LITURGI KONVENSIONAL MAKNA TEOLOGIS DARI UNSURUNSUR LITURGI


MULAI DARI AWAL SAMPAI AKHIR
Makna teologis dari liturgi konvensional adalah untuk memfasilitasi komunikasi dan
persekutuan dengan Allah, mengajarkan ajaran iman, memperingati peristiwa-peristiwa
penting dalam sejarah keagamaan, dan memberikan bimbingan moral kepada jemaat. Setiap
denominasi atau gereja tradisi mungkin memiliki nuansa dan penekanan yang berbeda dalam
liturgi mereka, tetapi intinya adalah memuliakan dan menyembah Allah serta memperkuat
iman jemaat.

LITURGIKA ETNIS DAN KONTEKSTUAL


Liturgika Etnis dalam Kekristenan adalah bahwa pengaruh budaya, bahasa, dan tradisi etnis
memainkan peran penting dalam cara gereja-gereja Kristen merayakan ibadah mereka.
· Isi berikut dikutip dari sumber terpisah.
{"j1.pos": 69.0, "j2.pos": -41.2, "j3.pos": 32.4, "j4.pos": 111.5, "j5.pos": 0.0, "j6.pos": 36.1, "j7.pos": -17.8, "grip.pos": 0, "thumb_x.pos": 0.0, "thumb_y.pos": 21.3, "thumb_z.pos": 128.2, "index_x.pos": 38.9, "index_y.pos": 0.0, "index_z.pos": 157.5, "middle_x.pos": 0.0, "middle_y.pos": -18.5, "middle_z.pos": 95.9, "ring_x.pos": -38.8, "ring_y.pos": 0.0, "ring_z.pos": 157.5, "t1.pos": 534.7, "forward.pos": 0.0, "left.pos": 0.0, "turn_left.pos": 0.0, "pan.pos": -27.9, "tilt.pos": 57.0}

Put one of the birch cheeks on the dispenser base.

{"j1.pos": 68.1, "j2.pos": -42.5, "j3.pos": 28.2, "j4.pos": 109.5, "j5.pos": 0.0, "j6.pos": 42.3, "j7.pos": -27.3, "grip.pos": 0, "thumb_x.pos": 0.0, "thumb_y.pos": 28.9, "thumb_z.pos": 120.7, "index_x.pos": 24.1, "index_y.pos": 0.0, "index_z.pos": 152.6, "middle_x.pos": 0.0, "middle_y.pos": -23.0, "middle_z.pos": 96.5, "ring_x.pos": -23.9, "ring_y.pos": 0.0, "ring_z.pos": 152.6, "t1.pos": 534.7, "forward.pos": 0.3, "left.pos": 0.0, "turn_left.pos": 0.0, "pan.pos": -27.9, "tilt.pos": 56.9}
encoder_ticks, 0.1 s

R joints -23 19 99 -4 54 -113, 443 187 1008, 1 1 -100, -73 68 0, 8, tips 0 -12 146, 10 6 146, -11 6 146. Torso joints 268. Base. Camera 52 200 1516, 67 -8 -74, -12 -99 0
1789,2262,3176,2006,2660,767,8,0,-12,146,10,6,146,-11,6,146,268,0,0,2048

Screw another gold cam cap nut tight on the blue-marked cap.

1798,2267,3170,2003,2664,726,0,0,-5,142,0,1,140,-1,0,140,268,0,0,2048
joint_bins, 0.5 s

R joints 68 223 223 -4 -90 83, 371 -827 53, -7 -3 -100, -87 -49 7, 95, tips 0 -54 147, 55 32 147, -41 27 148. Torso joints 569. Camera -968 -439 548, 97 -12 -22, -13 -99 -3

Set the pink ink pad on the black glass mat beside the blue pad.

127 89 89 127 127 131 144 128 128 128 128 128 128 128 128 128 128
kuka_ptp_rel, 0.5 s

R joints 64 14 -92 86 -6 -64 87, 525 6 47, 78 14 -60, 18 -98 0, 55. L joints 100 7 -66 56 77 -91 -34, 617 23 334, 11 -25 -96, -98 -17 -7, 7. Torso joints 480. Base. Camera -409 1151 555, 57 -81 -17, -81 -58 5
Ini
menciptakan keragaman dan kekayaan dalam ekspresi iman Kristen di seluruh dunia.
Liturgika Etnis adalah salah satu cara yang penting dalam Kekristenan untuk menggabungkan
iman Dengan budaya, menciptakan pengalaman iman yang lebih relevan dan mendalam bagi
komunitas gereja yang beragam di seluruh dunia. Secara epistemologis, liturgika kontekstual
adalah disiplin teologis yang mengkaji dan memahami pengetahuan dan pemahaman kita
tentang ibadah, peribadatan, dan ritual dalam konteks agama Kristen dengan penekanan pada
relevansi dan keterlibatan dalam konteks sosial, budaya, dan sejarah tertentu. Ini melibatkan
penyelidikan tentang bagaimana pengetahuan tentang liturgi kontekstual diperoleh,
dipertahankan, dan berkembang dari sudut pandang epistemologi.